One of the most intimidating aspects of the Game in the modern day is the amount of work that has gone before. The bibliography of everything ever written on Holmes and company is huge, and we all live with the fear that anything we might write has been written before. Well, I’m here to tell you — there are still huge gaping holes in even that enormous body of literature. Holes that it’s pretty easy to hit, even when you don’t know where you’re shooting. And even if you do hit a topic that’s been done before, chances are that the person who did it didn’t have your brain, especially if he or she was writing in the 1940’s or 1950’s. Things have changed quite a lot since then. You yourself have a perspective different not only from anyone who came before, but also from anyone who exists now, and that offers your work a slant unlike anything ever seen before.

There’s always the fear that you might not live up to the giants of our Sherlockian past. But even those guys had to start somewhere. Although I’ve published three books on Holmes and written innumerable articles and columns, I started out writing stuff that was no better than anyone else’s (some, of course, will say it still isn’t). Sherlockians, by and large, are a friendly bunch, and you can find some very nice audiences here who don’t mind if you practice on them. While you probably shouldn’t be trying to practice in The Baker Street Journal, there are newsletters and journals all over the place that are delighted to get work by new writers.

GUIDELINE FOUR:

Have fun.

Don’t believe anyone who tells you otherwise. (Even if it’s Dorothy Sayers saying you should treat it as serious as cricket — think of good old U.S. baseball, a game we play in modes ranging from drunken foolishness to big-business earnestness. It’s all fun.)

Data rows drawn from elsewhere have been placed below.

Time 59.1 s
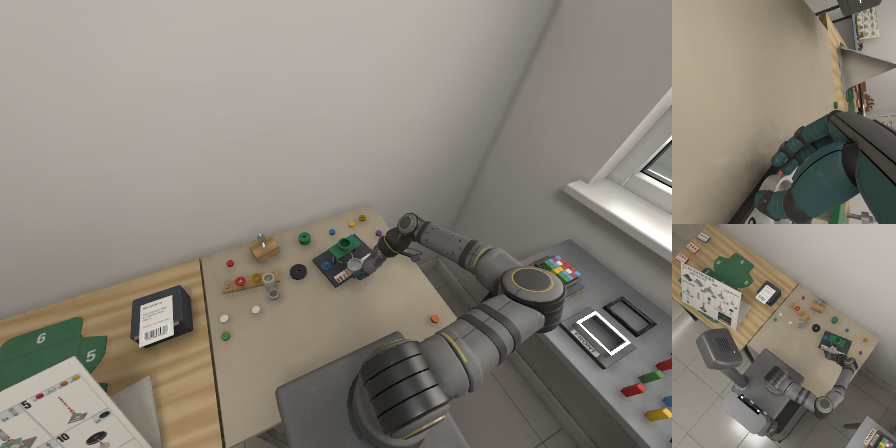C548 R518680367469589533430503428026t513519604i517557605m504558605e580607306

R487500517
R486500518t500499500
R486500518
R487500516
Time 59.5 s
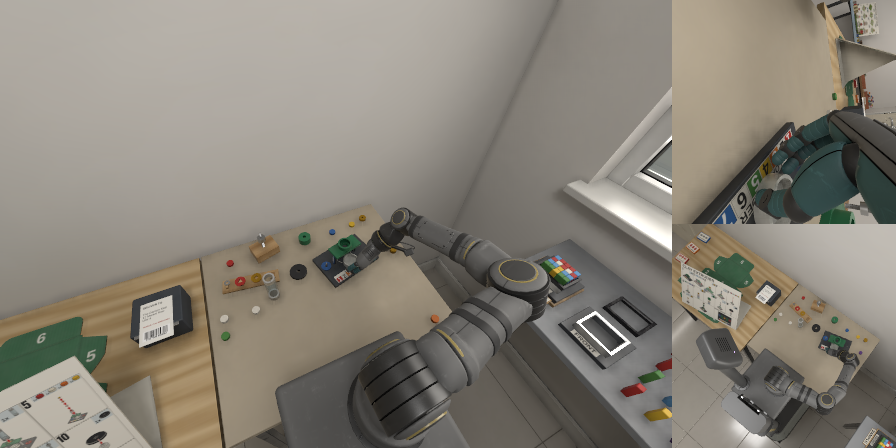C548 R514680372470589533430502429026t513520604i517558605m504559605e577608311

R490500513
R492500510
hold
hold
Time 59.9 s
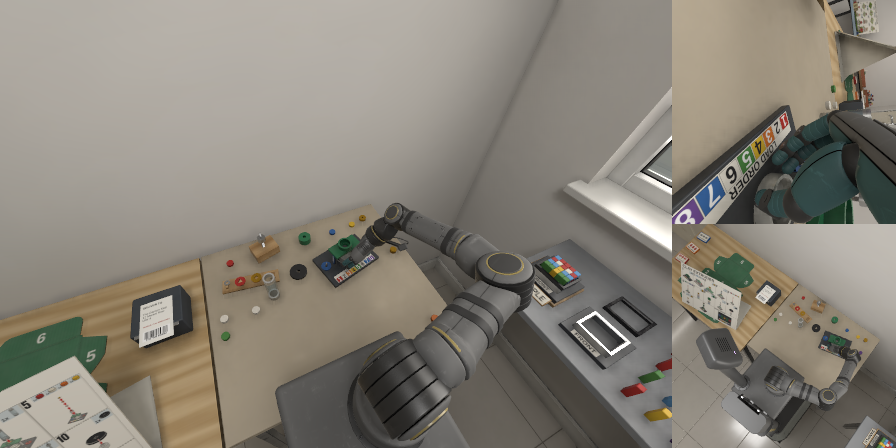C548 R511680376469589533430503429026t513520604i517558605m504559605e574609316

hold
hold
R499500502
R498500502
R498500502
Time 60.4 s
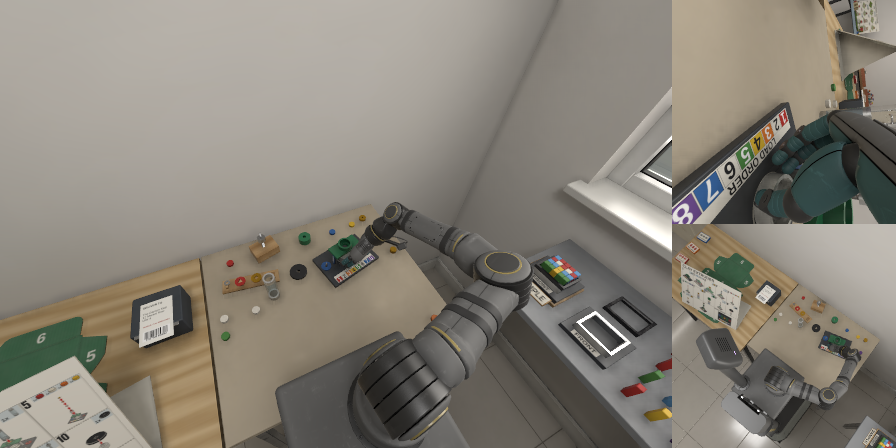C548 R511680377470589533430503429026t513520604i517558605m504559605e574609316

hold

In his introduction to The Casebook of Sherlock Holmes, the man often referred to as The Literary Agent, Sir Arthur Conan Doyle, wrote, “I thank you for your past constancy, and can but hope that some return has been made in the shape of that distraction from the worries of life and stimulating change of thought which can only be found in the fairy kingdom of romance.” And while Sherlock Holmes himself might have had a few things to say about that “fairy kingdom of romance” business, Doyle is very good about stating just why the accounts of Sherlock Holmes’s cases were published.

They distract from the worries of life. They’re entertaining. And when we’re done reading those sixty stories, what then can the avid student of Sherlock Holmes do to distract himself from the worries of life? Play the Grand Game.

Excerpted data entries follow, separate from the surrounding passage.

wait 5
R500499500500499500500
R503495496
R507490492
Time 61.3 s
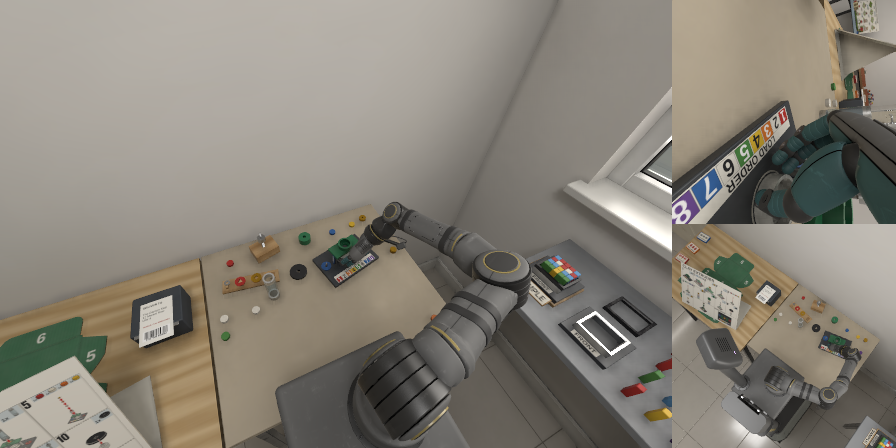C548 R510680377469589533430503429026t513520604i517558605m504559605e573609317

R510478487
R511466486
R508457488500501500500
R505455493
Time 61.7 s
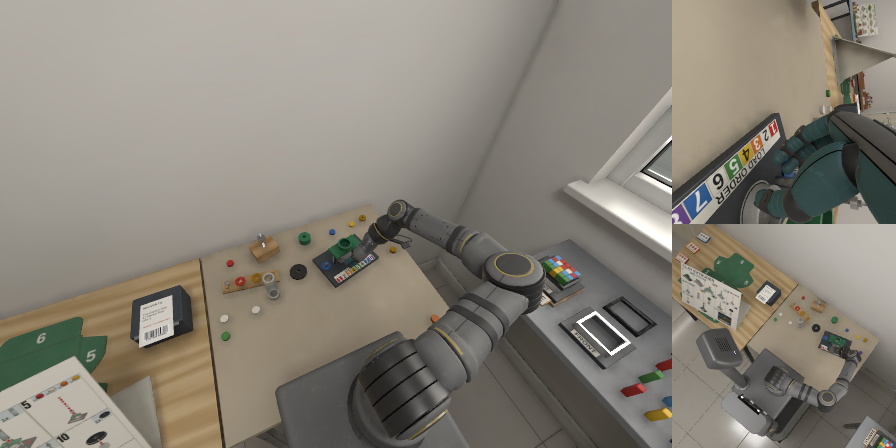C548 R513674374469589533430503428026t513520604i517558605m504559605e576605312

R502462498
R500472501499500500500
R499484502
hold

Whether it’s by reading the work of others, writing up your own works, or just wondering to yourself why Watson really was wounded in two different places, that act of extending the world of Sherlock Holmes can give you a nice little break from the unpleasantries of the daily grind. Whether he was Watson’s literary agent, the guy who wrote “Mazarin Stone,” or something a lot more (okay, Watson’s ghost writer, perhaps, but that’s as far as I’m going), Conan Doyle seemed to find satisfaction in the thought that he had provided that break for the rest of us. He did a very nice thing.

Extending that nice thing, whether it’s for a few minutes or a few decades, is a noble task, despite what the critics say. We all work hard for a living, and to find a moment’s relaxation from our chores is what the Game is about. It’s not silly, it’s not frivolous, and it may just extend your lifespan . . .who can ask for more than that?